Optimizing over a Restricted Policy Class in Markov Decision Processes
This addresses the challenge of optimizing policies in complex systems where safe or good policies exist, but it is incremental as it builds on known base policies.
The paper tackles the problem of finding an optimal policy in a Markov decision process when restricted to the convex hull of known base policies, showing it is NP-hard but providing an efficient algorithm under a condition of large overlap in occupancy measures, with running time linear in states and polynomial in base policies.

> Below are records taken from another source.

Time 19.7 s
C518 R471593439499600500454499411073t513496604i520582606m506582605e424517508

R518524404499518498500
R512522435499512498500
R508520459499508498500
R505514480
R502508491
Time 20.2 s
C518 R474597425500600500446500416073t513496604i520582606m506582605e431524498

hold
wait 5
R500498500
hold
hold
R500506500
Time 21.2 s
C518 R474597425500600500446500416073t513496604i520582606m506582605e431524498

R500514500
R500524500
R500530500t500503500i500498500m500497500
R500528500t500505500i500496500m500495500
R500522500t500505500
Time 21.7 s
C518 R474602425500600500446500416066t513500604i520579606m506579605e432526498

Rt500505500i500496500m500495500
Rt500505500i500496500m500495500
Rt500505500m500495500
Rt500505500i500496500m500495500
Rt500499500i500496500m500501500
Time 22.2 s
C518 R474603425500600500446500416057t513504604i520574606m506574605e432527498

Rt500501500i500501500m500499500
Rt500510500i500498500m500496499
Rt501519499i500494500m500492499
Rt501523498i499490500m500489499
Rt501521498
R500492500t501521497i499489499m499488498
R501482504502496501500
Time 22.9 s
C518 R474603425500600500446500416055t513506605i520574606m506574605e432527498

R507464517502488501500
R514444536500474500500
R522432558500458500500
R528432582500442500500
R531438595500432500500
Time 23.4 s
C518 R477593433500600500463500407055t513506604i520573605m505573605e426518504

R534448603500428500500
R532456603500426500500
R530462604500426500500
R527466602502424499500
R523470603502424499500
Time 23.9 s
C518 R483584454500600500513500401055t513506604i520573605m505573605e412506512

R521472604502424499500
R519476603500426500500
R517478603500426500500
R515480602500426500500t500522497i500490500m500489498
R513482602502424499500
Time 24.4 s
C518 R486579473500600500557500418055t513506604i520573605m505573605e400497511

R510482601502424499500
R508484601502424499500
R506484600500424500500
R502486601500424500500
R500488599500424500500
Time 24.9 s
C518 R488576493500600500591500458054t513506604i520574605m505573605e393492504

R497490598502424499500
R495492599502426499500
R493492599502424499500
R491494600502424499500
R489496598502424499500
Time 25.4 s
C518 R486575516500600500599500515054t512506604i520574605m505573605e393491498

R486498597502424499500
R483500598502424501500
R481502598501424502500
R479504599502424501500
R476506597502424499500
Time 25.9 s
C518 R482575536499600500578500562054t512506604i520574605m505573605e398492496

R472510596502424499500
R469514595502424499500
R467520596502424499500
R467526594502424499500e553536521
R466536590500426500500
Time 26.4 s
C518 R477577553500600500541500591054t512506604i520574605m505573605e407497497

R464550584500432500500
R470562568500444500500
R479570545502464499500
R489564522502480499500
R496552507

We address the problem of finding an optimal policy in a Markov decision process under a restricted policy class defined by the convex hull of a set of base policies. This problem is of great interest in applications in which a number of reasonably good (or safe) policies are already known and we are only interested in optimizing in their convex hull. We show that this problem is NP-hard to solve exactly as well as to approximate to arbitrary accuracy. However, under a condition that is akin to the occupancy measures of the base policies having large overlap, we show that there exists an efficient algorithm that finds a policy that is almost as good as the best convex combination of the base policies. The running time of the proposed algorithm is linear in the number of states and polynomial in the number of base policies. In practice, we demonstrate an efficient implementation for large state problems. Compared to traditional policy gradient methods, the proposed approach has the advantage that, apart from the computation of occupancy measures of some base policies, the iterative method need not interact with the environment during the optimization process. This is especially important in complex systems where estimating the value of a policy can be a time consuming process.